Wednesday, July 2, 2014

The Industrial Revolution in Scotland

by Tom Williams

If you head north from England toward Glasgow, you’ll pass through the Scottish Lowlands. Leave the motorway and drive west into the hills and you might find yourself in Leadhills.

Leadhills has been known to claim the title of ‘highest village in Britain’, a claim strongly disputed by Wanlockhead, a mile or so up the road. Careful research (ten minutes with an OS map) suggests that it rather depends where exactly you measure the spot height. There is no doubt, though, that the Hopetoun Arms is the highest residential hotel in the country and anyone wanting to explore the area is recommended to stay there.

Tiny though it is now, Leadhills was once a thriving community, of vital strategic importance to the nation. The place is named for the fact that Leadhills were full of – yes, lead. Before 20th century alternatives were developed, lead was incredibly valuable. Carters carrying lead down from the hills came under the special protection of the Crown. It had many uses but principally it was needed for making water pipes: the word ‘plumbing’ derives from the Latin (plumbus) for ‘lead’.

Nobody is sure when people started mining lead in Leadhills. It may have been as long ago as Roman times. By the 17th-century mining was very important and the area was flourishing. The lead was so plentiful that, at first, it was mined by opencast mining, just digging the lead out at the surface. Over the centuries, though, the miners began to follow the veins further and further into the mountains using a system known as "drift mining". Eventually shafts were sunk and the mines grew into huge enterprises. The development of larger mines and increasingly sophisticated operations meant there was a need to improve the technology that kept the workings dry.

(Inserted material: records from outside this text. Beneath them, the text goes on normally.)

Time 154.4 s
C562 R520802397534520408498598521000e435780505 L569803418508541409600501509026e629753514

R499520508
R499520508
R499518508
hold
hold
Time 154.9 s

My novel, His Majesty's Confidential Agent, starts in 1792, so I have naturally developed an interest in this era. It was the start of the Industrial Revolution. At school I was taught about the importance of the development of the Spinning Jenny and the development of new technology at Ironbridge in Shropshire. Nobody mentioned Scotland, which is odd as James Watt, the inventor of the steam engine, was a Scot, working in Scotland. Watt was not alone, though. In Leadhills, William Symington was developing steam power himself. The photograph shows the stonework that supported a beam engine of his at the mines in Wanlockhead. The date, if you can't read it, is 1789.



Symington wasn't just copying existing technology. He was working on ways to use steam engines in entirely new situations. His monument, at the graveyard in Leadhills, shows his greatest achievement: the world's first steam powered vessel, the Charlotte Dundas.

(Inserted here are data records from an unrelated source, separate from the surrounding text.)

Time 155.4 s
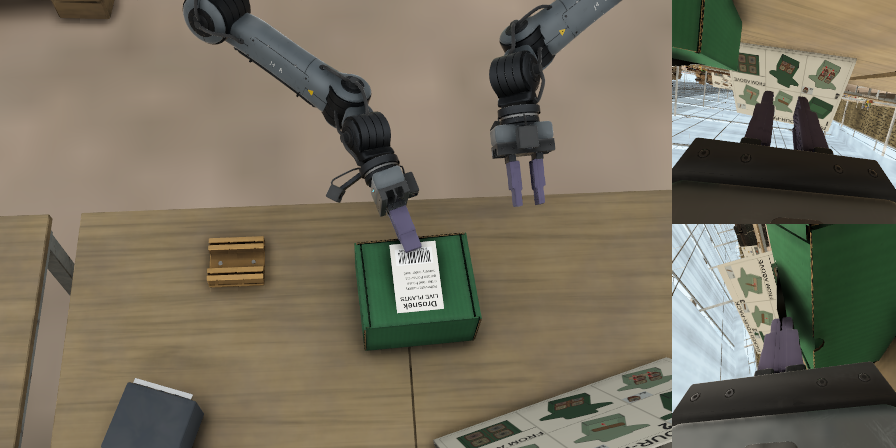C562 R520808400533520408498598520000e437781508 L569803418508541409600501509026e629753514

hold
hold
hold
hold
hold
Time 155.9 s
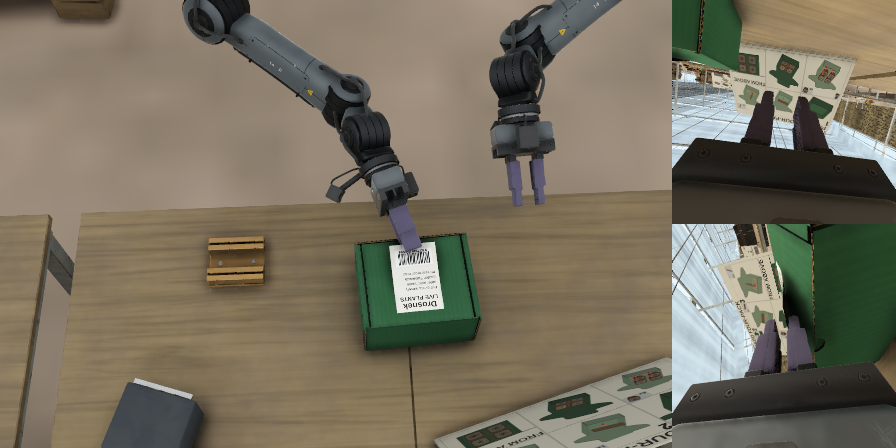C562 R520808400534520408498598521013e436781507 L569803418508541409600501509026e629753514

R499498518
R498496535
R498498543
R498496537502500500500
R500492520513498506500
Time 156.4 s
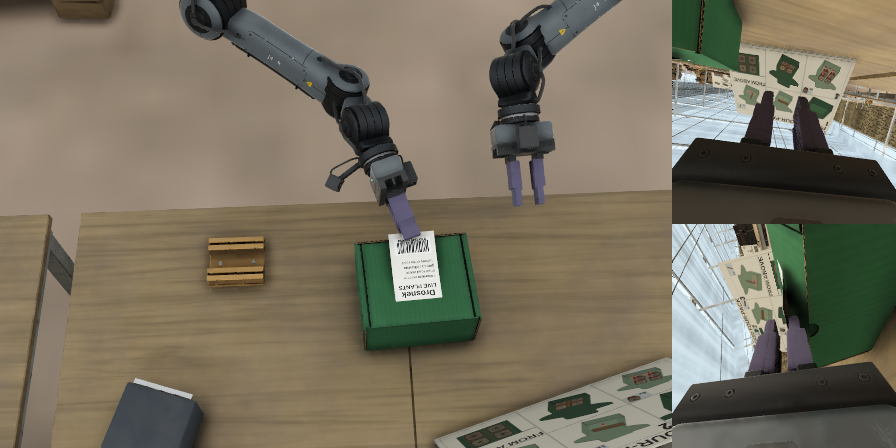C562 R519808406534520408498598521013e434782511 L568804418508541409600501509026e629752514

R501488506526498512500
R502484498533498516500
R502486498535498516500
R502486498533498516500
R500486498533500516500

Leadhills, toward the end of the 18th century, was poised on the edge of the modern world. The miners were educated, literate men. Their library (founded in 1741) was the first subscription library in Britain.

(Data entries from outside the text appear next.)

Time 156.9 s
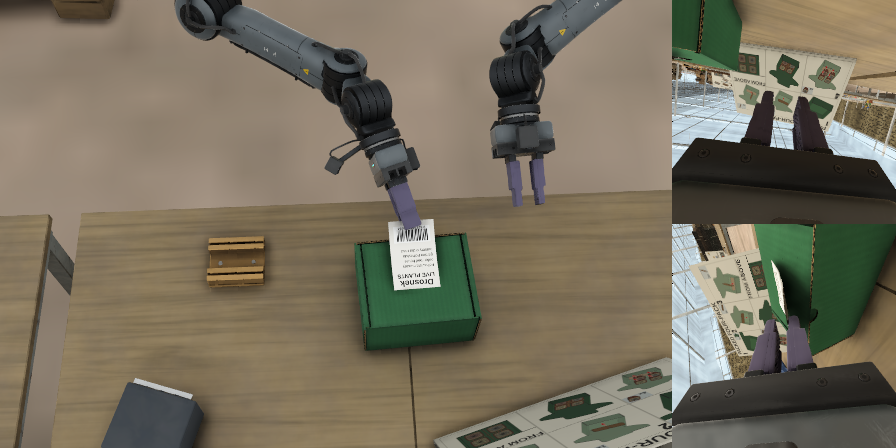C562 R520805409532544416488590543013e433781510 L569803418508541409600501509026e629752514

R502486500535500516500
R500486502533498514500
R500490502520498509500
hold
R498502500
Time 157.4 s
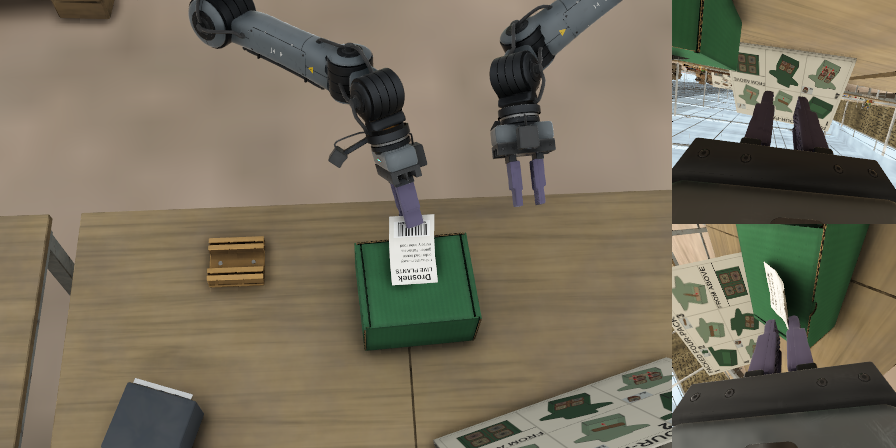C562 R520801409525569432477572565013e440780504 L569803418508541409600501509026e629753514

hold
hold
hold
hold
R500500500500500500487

Despite this, children worked in the mines, pulling the lead ore out by hand. Even younger children worked outside barefoot in the winter cold, washing the ore in the streams. The miners were encouraged to build their own houses, which offered decent shelter from the elements and which, at the time, were regarded as models of workers' accommodation, but they were tiny places to raise families, and the graveyard was well filled.


From Leadhills, it’s a short journey out of the mountains to New Lanark, and another monument to those changing times. New Lanark, on the banks of the Clyde, was the site of a cotton mill built by David Dale in 1786. It became an important landmark in industrial development when it was acquired by Dale's son-in-law, Robert Owen, who had become the mill manager in 1800.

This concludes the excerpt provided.